On 6 December 2014 it became the seat of the Frosinone Academy of Fine Arts, following a restoration funded by Banca Popolare del Cassinate. On 1 March 2015, the Maca, the Museum of Contemporary Art of the Academy of Fine Arts, opens inside.

==Archaeological sites==
=== Roman amphitheater ===
The ruins of a Roman amphitheater, built between the end of the 1st century and the beginning of the 2nd century, are at the foot of the hill on which the historic center of the city stands today, near the Cosa river. The hypothesis that there was an amphitheater in Frosinone had been formulated in the early nineteenth century by Giuseppe De Matthaeis, who in one of his historical essays dedicated to the city cites some medieval documents in which expressions such as "juxta amphitheatrum Frusinonis" and "cum amphitheatrum", but the exact site was identified only in 1965, during the excavation sites for the construction of some buildings, which were eventually built on top of it anyway. The part of the Roman monument left visible between the pillars of the building above can be visited today. A reconstructive model of the monument is on display in the Archaeological Museum of Frosinone.

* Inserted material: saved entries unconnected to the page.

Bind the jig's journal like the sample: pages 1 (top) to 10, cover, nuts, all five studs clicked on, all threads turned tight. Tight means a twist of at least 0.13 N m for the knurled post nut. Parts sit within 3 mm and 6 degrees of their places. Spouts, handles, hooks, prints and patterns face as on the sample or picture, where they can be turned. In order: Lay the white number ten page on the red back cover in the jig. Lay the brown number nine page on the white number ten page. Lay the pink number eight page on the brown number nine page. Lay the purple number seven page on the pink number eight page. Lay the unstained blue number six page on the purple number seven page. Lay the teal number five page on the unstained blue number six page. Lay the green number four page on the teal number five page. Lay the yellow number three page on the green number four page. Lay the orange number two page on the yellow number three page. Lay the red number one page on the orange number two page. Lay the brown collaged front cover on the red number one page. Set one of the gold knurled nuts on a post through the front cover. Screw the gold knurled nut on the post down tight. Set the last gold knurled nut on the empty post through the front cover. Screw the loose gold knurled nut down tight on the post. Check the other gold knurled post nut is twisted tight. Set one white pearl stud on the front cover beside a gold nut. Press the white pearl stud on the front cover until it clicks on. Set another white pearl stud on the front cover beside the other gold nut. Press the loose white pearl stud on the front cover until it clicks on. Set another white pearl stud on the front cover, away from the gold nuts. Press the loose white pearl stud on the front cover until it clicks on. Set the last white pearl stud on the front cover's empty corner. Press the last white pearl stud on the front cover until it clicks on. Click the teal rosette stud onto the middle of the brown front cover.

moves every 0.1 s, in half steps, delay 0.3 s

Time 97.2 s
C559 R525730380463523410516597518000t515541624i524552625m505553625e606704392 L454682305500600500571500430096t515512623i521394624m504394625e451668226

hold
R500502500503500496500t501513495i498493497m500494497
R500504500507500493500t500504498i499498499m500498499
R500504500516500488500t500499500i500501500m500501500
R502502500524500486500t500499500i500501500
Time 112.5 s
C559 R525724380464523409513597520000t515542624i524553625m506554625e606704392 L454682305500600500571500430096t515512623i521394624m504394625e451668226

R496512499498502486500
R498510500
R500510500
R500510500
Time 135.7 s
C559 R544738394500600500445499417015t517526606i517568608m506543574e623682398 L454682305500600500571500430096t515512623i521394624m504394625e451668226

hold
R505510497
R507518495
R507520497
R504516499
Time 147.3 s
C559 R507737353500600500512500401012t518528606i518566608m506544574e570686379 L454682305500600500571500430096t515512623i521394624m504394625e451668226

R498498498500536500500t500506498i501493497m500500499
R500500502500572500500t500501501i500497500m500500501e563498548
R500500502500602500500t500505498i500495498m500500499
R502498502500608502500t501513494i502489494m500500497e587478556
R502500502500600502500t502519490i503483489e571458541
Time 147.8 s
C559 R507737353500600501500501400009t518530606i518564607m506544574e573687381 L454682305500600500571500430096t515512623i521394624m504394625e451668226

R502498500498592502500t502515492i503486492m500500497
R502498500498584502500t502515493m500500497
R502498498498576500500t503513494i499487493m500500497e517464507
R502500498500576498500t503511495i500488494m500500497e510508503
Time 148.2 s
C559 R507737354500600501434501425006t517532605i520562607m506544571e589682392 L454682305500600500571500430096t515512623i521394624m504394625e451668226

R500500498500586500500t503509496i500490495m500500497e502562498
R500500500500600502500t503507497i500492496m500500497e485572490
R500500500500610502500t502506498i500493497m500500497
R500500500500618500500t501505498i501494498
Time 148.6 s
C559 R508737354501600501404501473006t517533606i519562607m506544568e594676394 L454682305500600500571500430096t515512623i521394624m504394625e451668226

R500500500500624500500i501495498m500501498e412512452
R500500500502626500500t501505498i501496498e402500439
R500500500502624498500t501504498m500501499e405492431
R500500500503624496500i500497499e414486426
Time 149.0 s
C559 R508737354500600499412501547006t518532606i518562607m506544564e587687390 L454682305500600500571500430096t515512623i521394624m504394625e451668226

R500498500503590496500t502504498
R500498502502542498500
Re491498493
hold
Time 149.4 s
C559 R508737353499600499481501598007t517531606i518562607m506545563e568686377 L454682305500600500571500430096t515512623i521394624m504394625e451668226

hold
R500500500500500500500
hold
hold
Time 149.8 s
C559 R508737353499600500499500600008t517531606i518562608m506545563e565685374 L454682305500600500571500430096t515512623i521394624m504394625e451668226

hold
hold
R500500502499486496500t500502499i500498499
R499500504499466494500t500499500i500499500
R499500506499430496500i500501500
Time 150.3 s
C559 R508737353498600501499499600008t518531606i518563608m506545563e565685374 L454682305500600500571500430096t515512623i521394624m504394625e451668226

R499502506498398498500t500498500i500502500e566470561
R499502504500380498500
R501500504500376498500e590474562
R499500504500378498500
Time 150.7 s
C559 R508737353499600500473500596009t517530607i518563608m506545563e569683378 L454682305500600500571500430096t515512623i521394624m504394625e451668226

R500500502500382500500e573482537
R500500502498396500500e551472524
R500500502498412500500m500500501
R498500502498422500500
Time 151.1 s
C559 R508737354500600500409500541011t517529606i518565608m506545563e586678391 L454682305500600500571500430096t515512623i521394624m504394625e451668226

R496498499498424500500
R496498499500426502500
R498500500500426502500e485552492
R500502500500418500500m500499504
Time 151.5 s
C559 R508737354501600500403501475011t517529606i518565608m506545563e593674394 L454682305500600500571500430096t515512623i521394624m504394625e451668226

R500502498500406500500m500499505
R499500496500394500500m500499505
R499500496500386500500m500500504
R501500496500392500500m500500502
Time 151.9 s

The building, with an elliptical plan, had the main entrances to the arena at the ends of its major axis of about 80 m, which is presumed to have had a single order of steps, eventually holding about 2000 spectators. In the vicinity of this archaeological site it is possible to visit the locality Ponte della Fontana where you can admire the ancient bridge and the fountain from which the name of the area derives. Next to the ancient bridge of the fountain there is a more modern bridge inaugurated in 1870, which still today provides access to one of the main roads leading to the upper part of the city.

==Culture==
Frosinone Calcio is a professional football team based that plays at the Stadio Benito Stirpe in Frosinone. The 2018–19 season was the team's second season in Serie A, the highest level of professional football in Italy.

==Government==

===Twin towns===
- USA Elmwood Park (Illinois), since 1996: the twinning was born due to the strong presence of Ciociari immigrants in the American town.
- CAN Tecumseh, since 2009: the initiative was born from the proclamation, by the Ciociaro Club of Windsor, of the city of Frosinone as "Municipality of the Year 2009". Tecumseh, a town bordering Windsor, recognized the important role Italians played in their own development. In particular, it was recognized what was done by the Frosinone immigrants who have given, since their arrival, a strong contribution to the construction of the productive-economic apparatus, both in manufacturing and in agricultural production.
- ITA Nocera Umbra, since 2009: the twinning was born following the tragic events of September 1997, when the city of Nocera Umbra was hit by the earthquake. A team of Fire Brigade from Frosinone brought first aid, in particular, in Colle di Nocera. Subsequently, the Colle Cottorino Committee of Frosinone, made contact with the Pro Loco of Nocera Umbra, decided to bring a small gift to each of the 110 children of the elementary schools of Colle di Nocera Umbra. Since then a close bond of friendship and solidarity has been established between the two communities and the initial twinning between the two hamlets has extended to the municipal level.
- ITA Ponza, since 2010: the twinning was born from the common veneration for the patron saint.